WebRTC + AI Session Host for Live Conferences in 2026: Auto-Moderation and Q&A
Live conferences in 2026 deploy an AI session host that runs the timer, queues Q&A, summarizes for late joiners, and pushes captions over WebRTC. Here is the playbook with Pion gateway and NATS.
NVIDIA GTC 2026, The AI Conference 2026, and Databricks Data + AI Summit all ran the same pattern: an AI session host that holds the timer, queues Q&A from chat and on-mic, drops a 60-second summary for late joiners, and pushes live captions over WebRTC. Volunteer moderators run 4-8 sessions a day instead of one.
Use case
A 120-track AI conference runs three days of parallel sessions across San Francisco, virtual, and 14 watch-party sites.

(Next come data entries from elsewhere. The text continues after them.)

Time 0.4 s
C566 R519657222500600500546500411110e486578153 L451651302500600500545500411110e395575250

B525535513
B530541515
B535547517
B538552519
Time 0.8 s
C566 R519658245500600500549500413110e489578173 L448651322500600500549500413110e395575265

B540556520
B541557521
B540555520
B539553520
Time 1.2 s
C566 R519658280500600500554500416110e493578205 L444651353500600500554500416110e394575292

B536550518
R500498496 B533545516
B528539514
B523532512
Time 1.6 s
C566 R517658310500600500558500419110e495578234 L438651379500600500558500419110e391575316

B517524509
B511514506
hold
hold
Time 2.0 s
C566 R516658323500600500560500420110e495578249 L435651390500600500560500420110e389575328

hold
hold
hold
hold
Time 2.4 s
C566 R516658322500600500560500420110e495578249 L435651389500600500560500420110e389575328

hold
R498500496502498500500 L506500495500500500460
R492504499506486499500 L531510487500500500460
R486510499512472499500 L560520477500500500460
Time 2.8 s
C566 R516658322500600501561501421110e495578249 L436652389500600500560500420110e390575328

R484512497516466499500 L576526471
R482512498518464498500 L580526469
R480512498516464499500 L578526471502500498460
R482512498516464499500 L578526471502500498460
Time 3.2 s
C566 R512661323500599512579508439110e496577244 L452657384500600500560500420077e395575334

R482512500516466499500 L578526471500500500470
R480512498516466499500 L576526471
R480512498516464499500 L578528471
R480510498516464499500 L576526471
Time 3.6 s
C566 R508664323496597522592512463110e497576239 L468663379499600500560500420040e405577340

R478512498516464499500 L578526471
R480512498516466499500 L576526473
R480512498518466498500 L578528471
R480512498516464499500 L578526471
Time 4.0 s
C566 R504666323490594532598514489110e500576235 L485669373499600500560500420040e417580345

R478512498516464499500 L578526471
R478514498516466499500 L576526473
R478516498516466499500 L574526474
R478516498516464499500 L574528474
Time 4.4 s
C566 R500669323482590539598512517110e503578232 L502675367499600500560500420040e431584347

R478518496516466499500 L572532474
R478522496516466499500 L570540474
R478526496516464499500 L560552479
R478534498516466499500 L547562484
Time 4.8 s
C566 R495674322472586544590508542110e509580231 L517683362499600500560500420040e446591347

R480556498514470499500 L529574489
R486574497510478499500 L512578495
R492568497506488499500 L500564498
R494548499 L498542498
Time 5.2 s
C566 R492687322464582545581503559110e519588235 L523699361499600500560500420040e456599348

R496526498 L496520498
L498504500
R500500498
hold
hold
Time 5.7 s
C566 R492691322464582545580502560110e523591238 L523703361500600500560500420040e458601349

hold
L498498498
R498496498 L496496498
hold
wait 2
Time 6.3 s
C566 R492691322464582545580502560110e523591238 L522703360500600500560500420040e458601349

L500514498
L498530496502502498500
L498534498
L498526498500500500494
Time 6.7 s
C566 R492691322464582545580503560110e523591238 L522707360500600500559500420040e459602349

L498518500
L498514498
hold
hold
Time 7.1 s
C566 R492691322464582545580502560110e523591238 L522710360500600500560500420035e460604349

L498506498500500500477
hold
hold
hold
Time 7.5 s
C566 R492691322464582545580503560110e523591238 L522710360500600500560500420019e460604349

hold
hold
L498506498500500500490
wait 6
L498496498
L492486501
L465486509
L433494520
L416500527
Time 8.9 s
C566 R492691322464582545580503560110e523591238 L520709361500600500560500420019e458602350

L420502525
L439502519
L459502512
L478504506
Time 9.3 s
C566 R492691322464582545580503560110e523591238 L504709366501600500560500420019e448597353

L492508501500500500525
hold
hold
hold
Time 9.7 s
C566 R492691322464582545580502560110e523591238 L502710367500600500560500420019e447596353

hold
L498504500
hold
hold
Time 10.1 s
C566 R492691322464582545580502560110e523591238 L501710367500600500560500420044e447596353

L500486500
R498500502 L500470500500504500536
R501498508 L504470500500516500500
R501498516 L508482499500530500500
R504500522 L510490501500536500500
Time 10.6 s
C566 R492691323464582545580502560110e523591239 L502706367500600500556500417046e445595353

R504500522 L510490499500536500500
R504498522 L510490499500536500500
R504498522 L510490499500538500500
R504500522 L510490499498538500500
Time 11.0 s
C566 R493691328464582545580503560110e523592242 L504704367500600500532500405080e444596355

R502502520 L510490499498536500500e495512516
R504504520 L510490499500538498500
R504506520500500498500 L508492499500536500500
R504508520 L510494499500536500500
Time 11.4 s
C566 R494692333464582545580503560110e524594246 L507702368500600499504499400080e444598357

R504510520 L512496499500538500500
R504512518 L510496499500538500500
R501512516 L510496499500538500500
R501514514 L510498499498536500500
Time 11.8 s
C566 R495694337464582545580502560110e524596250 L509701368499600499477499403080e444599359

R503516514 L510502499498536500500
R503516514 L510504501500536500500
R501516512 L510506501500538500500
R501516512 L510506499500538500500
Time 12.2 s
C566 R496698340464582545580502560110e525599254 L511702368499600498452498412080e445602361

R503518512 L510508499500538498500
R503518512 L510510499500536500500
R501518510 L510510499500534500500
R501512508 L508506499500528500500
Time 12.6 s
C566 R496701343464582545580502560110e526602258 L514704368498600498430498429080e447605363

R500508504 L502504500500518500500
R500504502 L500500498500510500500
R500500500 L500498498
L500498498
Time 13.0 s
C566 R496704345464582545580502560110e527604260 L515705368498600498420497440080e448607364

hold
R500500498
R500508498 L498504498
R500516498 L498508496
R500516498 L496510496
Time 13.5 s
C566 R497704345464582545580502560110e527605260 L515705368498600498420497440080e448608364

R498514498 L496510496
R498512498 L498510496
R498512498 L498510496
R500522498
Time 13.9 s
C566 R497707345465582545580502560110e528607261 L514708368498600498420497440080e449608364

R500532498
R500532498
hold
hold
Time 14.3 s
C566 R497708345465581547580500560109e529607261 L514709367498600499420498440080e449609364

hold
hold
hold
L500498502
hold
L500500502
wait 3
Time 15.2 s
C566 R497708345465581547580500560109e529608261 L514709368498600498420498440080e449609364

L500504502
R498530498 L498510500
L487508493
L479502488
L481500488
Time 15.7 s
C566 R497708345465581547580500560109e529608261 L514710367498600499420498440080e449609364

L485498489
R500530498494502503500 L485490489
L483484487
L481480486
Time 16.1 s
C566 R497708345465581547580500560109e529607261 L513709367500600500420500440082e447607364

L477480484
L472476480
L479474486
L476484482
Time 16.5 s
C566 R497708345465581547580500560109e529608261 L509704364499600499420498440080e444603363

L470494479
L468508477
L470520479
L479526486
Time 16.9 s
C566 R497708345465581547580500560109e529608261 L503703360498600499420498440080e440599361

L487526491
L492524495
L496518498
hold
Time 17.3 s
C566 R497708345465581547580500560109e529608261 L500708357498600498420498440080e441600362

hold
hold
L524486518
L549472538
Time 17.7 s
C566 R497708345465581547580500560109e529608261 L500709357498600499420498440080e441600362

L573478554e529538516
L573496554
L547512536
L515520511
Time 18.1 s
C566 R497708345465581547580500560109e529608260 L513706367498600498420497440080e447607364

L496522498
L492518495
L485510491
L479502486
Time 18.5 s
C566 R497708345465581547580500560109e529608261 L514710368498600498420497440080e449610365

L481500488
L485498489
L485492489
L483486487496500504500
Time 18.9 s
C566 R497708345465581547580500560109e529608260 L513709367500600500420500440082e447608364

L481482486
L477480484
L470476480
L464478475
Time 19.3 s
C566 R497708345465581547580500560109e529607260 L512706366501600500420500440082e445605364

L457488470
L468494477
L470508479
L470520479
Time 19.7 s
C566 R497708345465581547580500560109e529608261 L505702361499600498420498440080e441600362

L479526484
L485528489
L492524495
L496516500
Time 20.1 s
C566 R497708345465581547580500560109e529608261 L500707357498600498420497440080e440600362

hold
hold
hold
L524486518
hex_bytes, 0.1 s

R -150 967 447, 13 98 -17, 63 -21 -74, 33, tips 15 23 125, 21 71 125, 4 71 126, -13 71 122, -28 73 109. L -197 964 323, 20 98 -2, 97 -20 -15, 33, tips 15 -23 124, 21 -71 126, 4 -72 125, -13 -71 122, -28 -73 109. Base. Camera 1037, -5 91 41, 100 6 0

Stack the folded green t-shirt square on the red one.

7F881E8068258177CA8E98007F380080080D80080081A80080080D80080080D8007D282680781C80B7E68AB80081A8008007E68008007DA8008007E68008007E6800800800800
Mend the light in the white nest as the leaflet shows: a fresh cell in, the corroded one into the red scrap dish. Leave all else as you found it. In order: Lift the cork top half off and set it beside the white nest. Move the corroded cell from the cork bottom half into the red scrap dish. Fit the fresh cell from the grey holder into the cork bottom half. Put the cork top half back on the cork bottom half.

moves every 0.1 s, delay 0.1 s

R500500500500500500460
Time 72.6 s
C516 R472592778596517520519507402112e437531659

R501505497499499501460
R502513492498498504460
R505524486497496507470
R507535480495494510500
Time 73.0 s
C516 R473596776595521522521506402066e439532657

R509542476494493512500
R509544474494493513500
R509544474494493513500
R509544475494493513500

Each session has a 25-minute talk and 5 minutes of Q&A. Volunteer moderators cannot manually run timer, queue, captions, and summary; they get tired by hour three. The 2026 pattern: WebRTC ingest from speaker, an AI session host watches the transcript, manages a Q&A queue from chat plus raised hands, drops a 60-second summary every five minutes for late joiners, and dings the speaker at the 22-minute mark.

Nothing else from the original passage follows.